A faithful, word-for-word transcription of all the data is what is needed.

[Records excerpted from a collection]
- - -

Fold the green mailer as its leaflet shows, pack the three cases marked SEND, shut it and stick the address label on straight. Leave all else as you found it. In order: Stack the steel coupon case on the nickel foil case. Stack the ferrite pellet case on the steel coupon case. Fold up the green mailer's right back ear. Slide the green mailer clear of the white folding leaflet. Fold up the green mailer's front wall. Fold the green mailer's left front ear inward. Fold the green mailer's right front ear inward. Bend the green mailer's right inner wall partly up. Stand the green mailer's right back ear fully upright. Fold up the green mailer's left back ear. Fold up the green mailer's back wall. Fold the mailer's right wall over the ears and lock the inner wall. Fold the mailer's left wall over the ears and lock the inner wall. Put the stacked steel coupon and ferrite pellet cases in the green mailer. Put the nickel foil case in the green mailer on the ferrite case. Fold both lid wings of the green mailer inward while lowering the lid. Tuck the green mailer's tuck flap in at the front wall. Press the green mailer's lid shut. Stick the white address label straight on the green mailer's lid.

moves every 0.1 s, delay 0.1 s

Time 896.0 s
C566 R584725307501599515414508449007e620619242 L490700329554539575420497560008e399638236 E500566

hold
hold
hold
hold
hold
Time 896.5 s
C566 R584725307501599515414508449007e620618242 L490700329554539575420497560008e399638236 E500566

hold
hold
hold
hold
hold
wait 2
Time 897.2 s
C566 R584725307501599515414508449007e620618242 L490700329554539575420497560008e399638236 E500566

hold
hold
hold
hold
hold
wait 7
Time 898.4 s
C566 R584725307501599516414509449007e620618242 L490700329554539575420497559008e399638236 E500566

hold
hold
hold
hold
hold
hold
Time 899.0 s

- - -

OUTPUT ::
Fold the green mailer as its leaflet shows, pack the three cases marked SEND, shut it and stick the address label on straight. Leave all else as you found it. In order: Stack the steel coupon case on the nickel foil case. Stack the ferrite pellet case on the steel coupon case. Fold up the green mailer's right back ear. Slide the green mailer clear of the white folding leaflet. Fold up the green mailer's front wall. Fold the green mailer's left front ear inward. Fold the green mailer's right front ear inward. Bend the green mailer's right inner wall partly up. Stand the green mailer's right back ear fully upright. Fold up the green mailer's left back ear. Fold up the green mailer's back wall. Fold the mailer's right wall over the ears and lock the inner wall. Fold the mailer's left wall over the ears and lock the inner wall. Put the stacked steel coupon and ferrite pellet cases in the green mailer. Put the nickel foil case in the green mailer on the ferrite case. Fold both lid wings of the green mailer inward while lowering the lid. Tuck the green mailer's tuck flap in at the front wall. Press the green mailer's lid shut. Stick the white address label straight on the green mailer's lid.

moves every 0.1 s, delay 0.1 s

Time 896.0 s
C566 R584725307501599515414508449007e620619242 L490700329554539575420497560008e399638236 E500566

hold
hold
hold
hold
hold
Time 896.5 s
C566 R584725307501599515414508449007e620618242 L490700329554539575420497560008e399638236 E500566

hold
hold
hold
hold
hold
wait 2
Time 897.2 s
C566 R584725307501599515414508449007e620618242 L490700329554539575420497560008e399638236 E500566

hold
hold
hold
hold
hold
wait 7
Time 898.4 s
C566 R584725307501599516414509449007e620618242 L490700329554539575420497559008e399638236 E500566

hold
hold
hold
hold
hold
hold
Time 899.0 s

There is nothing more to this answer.